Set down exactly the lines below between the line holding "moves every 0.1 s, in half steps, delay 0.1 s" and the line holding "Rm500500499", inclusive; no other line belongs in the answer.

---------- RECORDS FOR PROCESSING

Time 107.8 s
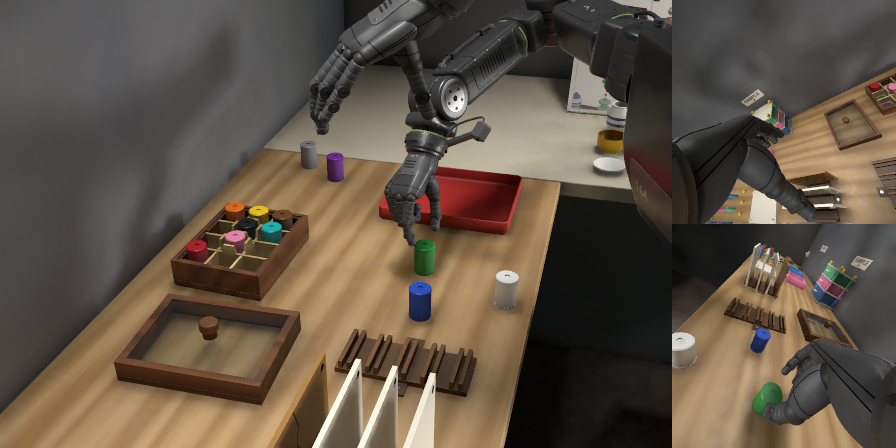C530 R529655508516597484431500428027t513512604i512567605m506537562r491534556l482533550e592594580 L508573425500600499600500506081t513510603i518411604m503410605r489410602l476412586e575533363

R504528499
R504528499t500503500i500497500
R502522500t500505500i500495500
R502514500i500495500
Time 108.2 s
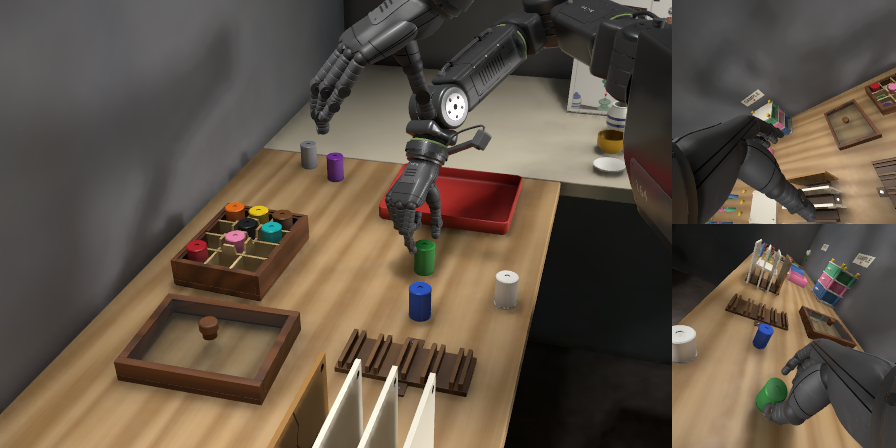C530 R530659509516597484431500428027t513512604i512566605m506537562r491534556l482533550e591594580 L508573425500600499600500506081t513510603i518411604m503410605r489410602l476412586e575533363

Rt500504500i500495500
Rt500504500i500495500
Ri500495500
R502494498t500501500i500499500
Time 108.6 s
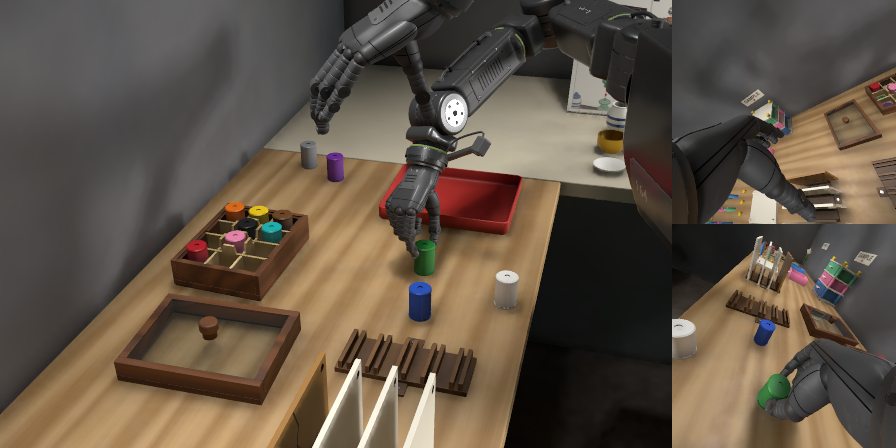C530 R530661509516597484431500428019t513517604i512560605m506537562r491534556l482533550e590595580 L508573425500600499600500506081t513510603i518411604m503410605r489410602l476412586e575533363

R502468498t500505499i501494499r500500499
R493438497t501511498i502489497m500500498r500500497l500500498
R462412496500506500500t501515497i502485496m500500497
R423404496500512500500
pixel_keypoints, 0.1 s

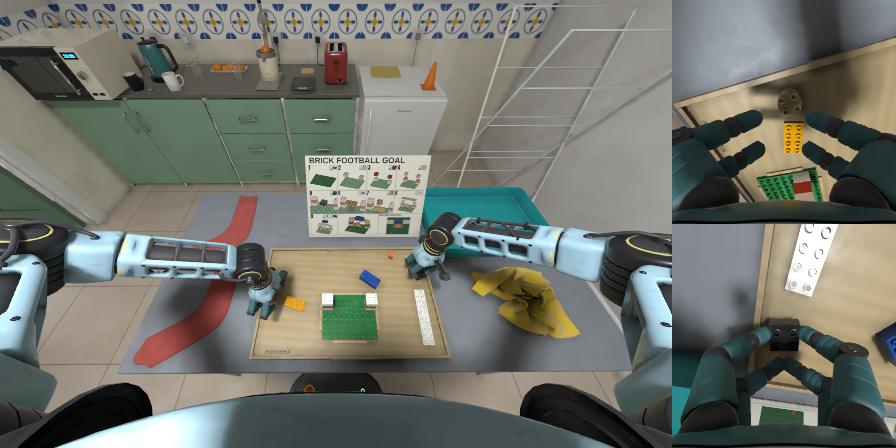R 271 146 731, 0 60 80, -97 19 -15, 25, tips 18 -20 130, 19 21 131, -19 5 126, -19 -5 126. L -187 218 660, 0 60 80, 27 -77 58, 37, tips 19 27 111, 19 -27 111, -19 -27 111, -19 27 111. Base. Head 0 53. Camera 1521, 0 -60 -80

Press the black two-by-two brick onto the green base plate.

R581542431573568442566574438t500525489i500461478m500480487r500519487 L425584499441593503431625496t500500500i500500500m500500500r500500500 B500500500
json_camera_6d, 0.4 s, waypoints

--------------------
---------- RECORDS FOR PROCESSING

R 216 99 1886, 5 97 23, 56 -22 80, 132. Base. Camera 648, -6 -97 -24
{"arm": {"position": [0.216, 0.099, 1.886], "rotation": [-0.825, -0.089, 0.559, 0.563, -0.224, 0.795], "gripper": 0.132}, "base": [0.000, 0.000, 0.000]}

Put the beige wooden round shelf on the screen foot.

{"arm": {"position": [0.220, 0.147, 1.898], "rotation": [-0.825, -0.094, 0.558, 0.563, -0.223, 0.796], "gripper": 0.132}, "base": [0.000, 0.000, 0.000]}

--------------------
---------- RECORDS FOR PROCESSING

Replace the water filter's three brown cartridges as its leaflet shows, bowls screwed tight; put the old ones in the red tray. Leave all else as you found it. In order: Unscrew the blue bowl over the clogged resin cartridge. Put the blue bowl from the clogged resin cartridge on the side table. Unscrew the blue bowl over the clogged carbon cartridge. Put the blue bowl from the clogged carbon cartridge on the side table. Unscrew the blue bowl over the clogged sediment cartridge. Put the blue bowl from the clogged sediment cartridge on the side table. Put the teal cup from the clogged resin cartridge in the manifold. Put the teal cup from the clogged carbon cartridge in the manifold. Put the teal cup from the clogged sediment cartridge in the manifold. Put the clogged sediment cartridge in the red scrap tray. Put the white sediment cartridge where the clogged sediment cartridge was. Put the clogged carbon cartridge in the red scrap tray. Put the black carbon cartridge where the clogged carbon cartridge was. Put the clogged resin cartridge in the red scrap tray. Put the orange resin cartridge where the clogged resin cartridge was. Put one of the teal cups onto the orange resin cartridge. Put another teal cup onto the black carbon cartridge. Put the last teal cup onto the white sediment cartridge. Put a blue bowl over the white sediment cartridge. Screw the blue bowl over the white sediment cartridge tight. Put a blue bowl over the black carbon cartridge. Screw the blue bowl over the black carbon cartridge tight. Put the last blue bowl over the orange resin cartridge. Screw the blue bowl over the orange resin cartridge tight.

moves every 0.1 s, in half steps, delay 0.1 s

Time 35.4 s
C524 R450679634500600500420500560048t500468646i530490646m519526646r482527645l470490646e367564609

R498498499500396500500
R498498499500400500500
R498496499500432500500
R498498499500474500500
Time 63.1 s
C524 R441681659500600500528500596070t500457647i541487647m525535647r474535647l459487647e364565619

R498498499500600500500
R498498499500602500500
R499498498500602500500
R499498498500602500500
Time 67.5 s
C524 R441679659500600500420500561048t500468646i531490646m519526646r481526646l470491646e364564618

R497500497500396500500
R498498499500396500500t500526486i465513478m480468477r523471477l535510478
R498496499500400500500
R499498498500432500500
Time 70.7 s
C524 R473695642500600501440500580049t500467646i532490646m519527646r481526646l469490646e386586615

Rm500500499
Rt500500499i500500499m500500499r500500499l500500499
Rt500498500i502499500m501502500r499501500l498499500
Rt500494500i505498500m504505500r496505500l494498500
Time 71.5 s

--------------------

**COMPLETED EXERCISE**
moves every 0.1 s, in half steps, delay 0.1 s

Time 35.4 s
C524 R450679634500600500420500560048t500468646i530490646m519526646r482527645l470490646e367564609

R498498499500396500500
R498498499500400500500
R498496499500432500500
R498498499500474500500
Time 63.1 s
C524 R441681659500600500528500596070t500457647i541487647m525535647r474535647l459487647e364565619

R498498499500600500500
R498498499500602500500
R499498498500602500500
R499498498500602500500
Time 67.5 s
C524 R441679659500600500420500561048t500468646i531490646m519526646r481526646l470491646e364564618

R497500497500396500500
R498498499500396500500t500526486i465513478m480468477r523471477l535510478
R498496499500400500500
R499498498500432500500
Time 70.7 s
C524 R473695642500600501440500580049t500467646i532490646m519527646r481526646l469490646e386586615

Rm500500499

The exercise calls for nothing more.